High profile collaborations in music can often offer a vision that is the distinct from the styles of the artists that create them; a product that is wholly original with each player bringing out a new, fresh side of the other. This is not one of those times. Rather Brian Eno and Kevin Shield’s ‘Only Once Away My Son’ sounds exactly how you think it would sound, and that’s a good thing. Adding Eno’s trademark wallpaper ambiance to the My Bloody Valentine Mastermind’s droning serenity is the kind that obvious equation that feels like it’s been around for years, and when you hear it, you wonder why It hasn’t. Clocking at just over 9 minutes, the reigns seem to passed back and forth throughout as the mammoth score oscillates between the oceanic intensity and influence of two sonic geniuses. Even if this titanic union happens ‘Only Once’ as the title suggests, we would still be getting more than we deserve.

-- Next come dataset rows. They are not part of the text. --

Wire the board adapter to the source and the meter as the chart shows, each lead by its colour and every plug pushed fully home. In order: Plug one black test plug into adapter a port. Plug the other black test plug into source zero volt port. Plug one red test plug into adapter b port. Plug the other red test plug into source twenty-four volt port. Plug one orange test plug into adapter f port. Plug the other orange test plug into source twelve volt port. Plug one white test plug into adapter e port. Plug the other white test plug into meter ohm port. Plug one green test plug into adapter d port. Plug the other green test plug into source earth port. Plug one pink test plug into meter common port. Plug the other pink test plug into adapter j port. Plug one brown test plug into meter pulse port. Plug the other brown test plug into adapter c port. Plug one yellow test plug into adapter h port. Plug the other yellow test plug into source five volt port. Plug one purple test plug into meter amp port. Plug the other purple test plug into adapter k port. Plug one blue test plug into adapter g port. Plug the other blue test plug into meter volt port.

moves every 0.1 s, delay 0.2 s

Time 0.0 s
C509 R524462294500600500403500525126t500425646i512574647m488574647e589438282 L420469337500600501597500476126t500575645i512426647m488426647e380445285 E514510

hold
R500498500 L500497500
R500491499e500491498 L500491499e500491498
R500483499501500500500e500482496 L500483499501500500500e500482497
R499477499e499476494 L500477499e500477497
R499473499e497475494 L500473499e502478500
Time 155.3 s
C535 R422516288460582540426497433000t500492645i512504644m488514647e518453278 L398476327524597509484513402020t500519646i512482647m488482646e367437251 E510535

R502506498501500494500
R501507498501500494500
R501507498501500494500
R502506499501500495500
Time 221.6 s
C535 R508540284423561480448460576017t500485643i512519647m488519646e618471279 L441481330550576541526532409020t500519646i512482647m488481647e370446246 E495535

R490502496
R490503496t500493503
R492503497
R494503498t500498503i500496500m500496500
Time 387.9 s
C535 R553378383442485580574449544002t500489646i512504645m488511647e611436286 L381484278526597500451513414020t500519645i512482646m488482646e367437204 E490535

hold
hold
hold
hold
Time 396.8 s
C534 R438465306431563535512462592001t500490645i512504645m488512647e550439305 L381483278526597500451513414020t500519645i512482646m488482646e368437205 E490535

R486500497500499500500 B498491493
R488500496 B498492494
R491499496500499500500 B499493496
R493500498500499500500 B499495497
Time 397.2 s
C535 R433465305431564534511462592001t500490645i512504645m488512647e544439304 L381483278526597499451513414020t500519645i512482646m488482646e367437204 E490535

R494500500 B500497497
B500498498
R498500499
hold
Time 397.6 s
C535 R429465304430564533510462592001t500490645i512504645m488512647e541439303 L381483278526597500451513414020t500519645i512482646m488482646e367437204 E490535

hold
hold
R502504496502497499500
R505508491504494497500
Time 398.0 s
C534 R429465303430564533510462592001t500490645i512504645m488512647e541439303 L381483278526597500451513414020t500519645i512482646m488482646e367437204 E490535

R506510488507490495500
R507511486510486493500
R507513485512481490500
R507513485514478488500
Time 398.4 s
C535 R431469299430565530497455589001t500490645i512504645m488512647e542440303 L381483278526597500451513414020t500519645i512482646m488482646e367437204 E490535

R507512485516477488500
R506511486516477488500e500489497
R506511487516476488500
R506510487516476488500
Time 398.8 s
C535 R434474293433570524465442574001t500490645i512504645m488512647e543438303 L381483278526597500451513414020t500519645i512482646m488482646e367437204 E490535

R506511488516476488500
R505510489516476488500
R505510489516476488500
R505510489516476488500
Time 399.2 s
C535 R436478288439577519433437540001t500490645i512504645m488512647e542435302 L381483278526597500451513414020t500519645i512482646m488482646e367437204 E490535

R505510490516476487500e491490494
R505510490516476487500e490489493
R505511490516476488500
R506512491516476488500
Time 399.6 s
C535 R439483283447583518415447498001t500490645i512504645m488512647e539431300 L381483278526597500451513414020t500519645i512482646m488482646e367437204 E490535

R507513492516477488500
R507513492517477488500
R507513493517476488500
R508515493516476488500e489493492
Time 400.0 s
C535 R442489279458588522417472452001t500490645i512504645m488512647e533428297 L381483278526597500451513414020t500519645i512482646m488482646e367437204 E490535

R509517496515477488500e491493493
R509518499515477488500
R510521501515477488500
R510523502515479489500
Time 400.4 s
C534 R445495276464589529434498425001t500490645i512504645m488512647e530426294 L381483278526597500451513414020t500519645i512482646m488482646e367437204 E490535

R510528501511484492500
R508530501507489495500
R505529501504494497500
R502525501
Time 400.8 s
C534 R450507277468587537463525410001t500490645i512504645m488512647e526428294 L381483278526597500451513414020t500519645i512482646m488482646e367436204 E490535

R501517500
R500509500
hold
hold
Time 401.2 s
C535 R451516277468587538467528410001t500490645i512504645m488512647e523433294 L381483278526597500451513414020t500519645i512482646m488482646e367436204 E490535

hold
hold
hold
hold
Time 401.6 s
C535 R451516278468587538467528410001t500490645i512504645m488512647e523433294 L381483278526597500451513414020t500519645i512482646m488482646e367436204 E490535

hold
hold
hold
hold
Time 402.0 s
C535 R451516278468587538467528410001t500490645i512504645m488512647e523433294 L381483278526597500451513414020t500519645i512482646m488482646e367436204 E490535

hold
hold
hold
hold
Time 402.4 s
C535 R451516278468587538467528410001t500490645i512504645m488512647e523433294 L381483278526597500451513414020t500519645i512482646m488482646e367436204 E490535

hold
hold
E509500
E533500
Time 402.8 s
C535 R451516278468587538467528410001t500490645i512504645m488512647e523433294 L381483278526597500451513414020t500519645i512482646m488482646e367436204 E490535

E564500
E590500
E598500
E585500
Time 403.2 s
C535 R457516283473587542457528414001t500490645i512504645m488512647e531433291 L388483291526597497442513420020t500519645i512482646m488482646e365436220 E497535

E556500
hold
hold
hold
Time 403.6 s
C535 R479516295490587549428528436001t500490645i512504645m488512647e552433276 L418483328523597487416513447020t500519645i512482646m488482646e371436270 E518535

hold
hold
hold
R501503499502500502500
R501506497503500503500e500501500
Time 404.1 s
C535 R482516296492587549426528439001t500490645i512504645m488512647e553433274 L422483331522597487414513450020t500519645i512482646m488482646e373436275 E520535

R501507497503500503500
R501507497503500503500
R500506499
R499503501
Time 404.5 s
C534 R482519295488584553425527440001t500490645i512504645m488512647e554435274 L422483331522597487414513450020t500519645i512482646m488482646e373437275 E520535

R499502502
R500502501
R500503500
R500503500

https://www.youtube.com/watch?v=f6wN9by6zJ4&feature=youtu.be

Julien Baker ‘Claws in your Back’

Singer/Songwriter Julien Baker released her quite impressive sophomore effort Turn Out The Lights dropped this week and it’s closing track ‘Claws in your Back’ is a standout.  An heart-breaking introspective ballad that documents the invisible and sometimes visible scars of living with a debilitating mental illness, Claw in your back is about using every fibre of your being to resist the urge of taking “The easy way out”.